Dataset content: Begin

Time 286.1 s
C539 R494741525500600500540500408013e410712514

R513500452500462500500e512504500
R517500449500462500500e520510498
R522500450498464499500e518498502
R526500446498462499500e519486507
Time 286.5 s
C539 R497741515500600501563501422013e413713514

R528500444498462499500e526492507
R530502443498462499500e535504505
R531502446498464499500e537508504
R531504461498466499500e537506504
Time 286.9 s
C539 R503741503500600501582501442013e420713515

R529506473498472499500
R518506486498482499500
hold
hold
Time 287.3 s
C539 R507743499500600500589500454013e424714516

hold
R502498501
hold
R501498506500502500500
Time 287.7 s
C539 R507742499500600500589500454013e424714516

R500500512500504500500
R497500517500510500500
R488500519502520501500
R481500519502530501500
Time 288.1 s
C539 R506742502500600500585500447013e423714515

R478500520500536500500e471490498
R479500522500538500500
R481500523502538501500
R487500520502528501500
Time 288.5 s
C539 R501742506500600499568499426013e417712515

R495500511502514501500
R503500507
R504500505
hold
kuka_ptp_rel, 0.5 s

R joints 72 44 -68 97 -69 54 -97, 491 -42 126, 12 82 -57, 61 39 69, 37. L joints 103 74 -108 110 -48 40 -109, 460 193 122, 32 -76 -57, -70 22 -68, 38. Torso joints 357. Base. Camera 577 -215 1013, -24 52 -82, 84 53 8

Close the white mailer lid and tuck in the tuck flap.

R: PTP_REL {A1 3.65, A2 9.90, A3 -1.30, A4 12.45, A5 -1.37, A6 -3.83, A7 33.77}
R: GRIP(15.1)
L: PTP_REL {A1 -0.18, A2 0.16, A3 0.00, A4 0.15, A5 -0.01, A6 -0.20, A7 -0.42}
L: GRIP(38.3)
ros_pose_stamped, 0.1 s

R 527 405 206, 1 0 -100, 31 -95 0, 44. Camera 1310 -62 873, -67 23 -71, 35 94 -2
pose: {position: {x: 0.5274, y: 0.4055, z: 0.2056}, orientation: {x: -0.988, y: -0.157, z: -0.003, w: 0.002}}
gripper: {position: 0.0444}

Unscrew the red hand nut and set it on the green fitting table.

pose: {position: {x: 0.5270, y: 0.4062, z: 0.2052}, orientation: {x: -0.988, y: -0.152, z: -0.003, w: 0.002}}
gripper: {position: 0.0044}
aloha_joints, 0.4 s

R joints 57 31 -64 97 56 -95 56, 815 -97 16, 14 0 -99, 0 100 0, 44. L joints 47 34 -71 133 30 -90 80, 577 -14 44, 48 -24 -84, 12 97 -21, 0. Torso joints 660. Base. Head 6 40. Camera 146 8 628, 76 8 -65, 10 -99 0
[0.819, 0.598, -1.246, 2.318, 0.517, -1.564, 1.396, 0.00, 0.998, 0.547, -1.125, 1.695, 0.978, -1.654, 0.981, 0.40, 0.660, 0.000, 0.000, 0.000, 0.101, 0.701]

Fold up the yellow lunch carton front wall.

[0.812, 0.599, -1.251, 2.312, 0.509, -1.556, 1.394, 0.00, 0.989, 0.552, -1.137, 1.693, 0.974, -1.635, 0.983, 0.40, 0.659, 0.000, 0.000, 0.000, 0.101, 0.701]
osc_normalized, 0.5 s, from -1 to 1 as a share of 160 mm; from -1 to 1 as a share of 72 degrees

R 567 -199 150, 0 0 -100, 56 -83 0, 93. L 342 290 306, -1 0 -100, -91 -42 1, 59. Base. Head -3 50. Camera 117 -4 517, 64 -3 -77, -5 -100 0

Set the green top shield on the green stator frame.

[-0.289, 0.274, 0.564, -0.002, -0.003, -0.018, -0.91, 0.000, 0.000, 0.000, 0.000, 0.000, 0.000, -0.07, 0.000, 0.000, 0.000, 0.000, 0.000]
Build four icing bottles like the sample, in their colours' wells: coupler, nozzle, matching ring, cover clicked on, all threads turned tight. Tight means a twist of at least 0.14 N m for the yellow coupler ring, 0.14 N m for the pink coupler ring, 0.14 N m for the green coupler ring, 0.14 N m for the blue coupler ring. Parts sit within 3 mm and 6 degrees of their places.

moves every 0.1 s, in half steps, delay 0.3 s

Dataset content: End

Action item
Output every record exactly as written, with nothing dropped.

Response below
Time 286.1 s
C539 R494741525500600500540500408013e410712514

R513500452500462500500e512504500
R517500449500462500500e520510498
R522500450498464499500e518498502
R526500446498462499500e519486507
Time 286.5 s
C539 R497741515500600501563501422013e413713514

R528500444498462499500e526492507
R530502443498462499500e535504505
R531502446498464499500e537508504
R531504461498466499500e537506504
Time 286.9 s
C539 R503741503500600501582501442013e420713515

R529506473498472499500
R518506486498482499500
hold
hold
Time 287.3 s
C539 R507743499500600500589500454013e424714516

hold
R502498501
hold
R501498506500502500500
Time 287.7 s
C539 R507742499500600500589500454013e424714516

R500500512500504500500
R497500517500510500500
R488500519502520501500
R481500519502530501500
Time 288.1 s
C539 R506742502500600500585500447013e423714515

R478500520500536500500e471490498
R479500522500538500500
R481500523502538501500
R487500520502528501500
Time 288.5 s
C539 R501742506500600499568499426013e417712515

R495500511502514501500
R503500507
R504500505
hold
kuka_ptp_rel, 0.5 s

R joints 72 44 -68 97 -69 54 -97, 491 -42 126, 12 82 -57, 61 39 69, 37. L joints 103 74 -108 110 -48 40 -109, 460 193 122, 32 -76 -57, -70 22 -68, 38. Torso joints 357. Base. Camera 577 -215 1013, -24 52 -82, 84 53 8

Close the white mailer lid and tuck in the tuck flap.

R: PTP_REL {A1 3.65, A2 9.90, A3 -1.30, A4 12.45, A5 -1.37, A6 -3.83, A7 33.77}
R: GRIP(15.1)
L: PTP_REL {A1 -0.18, A2 0.16, A3 0.00, A4 0.15, A5 -0.01, A6 -0.20, A7 -0.42}
L: GRIP(38.3)
ros_pose_stamped, 0.1 s

R 527 405 206, 1 0 -100, 31 -95 0, 44. Camera 1310 -62 873, -67 23 -71, 35 94 -2
pose: {position: {x: 0.5274, y: 0.4055, z: 0.2056}, orientation: {x: -0.988, y: -0.157, z: -0.003, w: 0.002}}
gripper: {position: 0.0444}

Unscrew the red hand nut and set it on the green fitting table.

pose: {position: {x: 0.5270, y: 0.4062, z: 0.2052}, orientation: {x: -0.988, y: -0.152, z: -0.003, w: 0.002}}
gripper: {position: 0.0044}
aloha_joints, 0.4 s

R joints 57 31 -64 97 56 -95 56, 815 -97 16, 14 0 -99, 0 100 0, 44. L joints 47 34 -71 133 30 -90 80, 577 -14 44, 48 -24 -84, 12 97 -21, 0. Torso joints 660. Base. Head 6 40. Camera 146 8 628, 76 8 -65, 10 -99 0
[0.819, 0.598, -1.246, 2.318, 0.517, -1.564, 1.396, 0.00, 0.998, 0.547, -1.125, 1.695, 0.978, -1.654, 0.981, 0.40, 0.660, 0.000, 0.000, 0.000, 0.101, 0.701]

Fold up the yellow lunch carton front wall.

[0.812, 0.599, -1.251, 2.312, 0.509, -1.556, 1.394, 0.00, 0.989, 0.552, -1.137, 1.693, 0.974, -1.635, 0.983, 0.40, 0.659, 0.000, 0.000, 0.000, 0.101, 0.701]
osc_normalized, 0.5 s, from -1 to 1 as a share of 160 mm; from -1 to 1 as a share of 72 degrees

R 567 -199 150, 0 0 -100, 56 -83 0, 93. L 342 290 306, -1 0 -100, -91 -42 1, 59. Base. Head -3 50. Camera 117 -4 517, 64 -3 -77, -5 -100 0

Set the green top shield on the green stator frame.

[-0.289, 0.274, 0.564, -0.002, -0.003, -0.018, -0.91, 0.000, 0.000, 0.000, 0.000, 0.000, 0.000, -0.07, 0.000, 0.000, 0.000, 0.000, 0.000]
Build four icing bottles like the sample, in their colours' wells: coupler, nozzle, matching ring, cover clicked on, all threads turned tight. Tight means a twist of at least 0.14 N m for the yellow coupler ring, 0.14 N m for the pink coupler ring, 0.14 N m for the green coupler ring, 0.14 N m for the blue coupler ring. Parts sit within 3 mm and 6 degrees of their places.

moves every 0.1 s, in half steps, delay 0.3 s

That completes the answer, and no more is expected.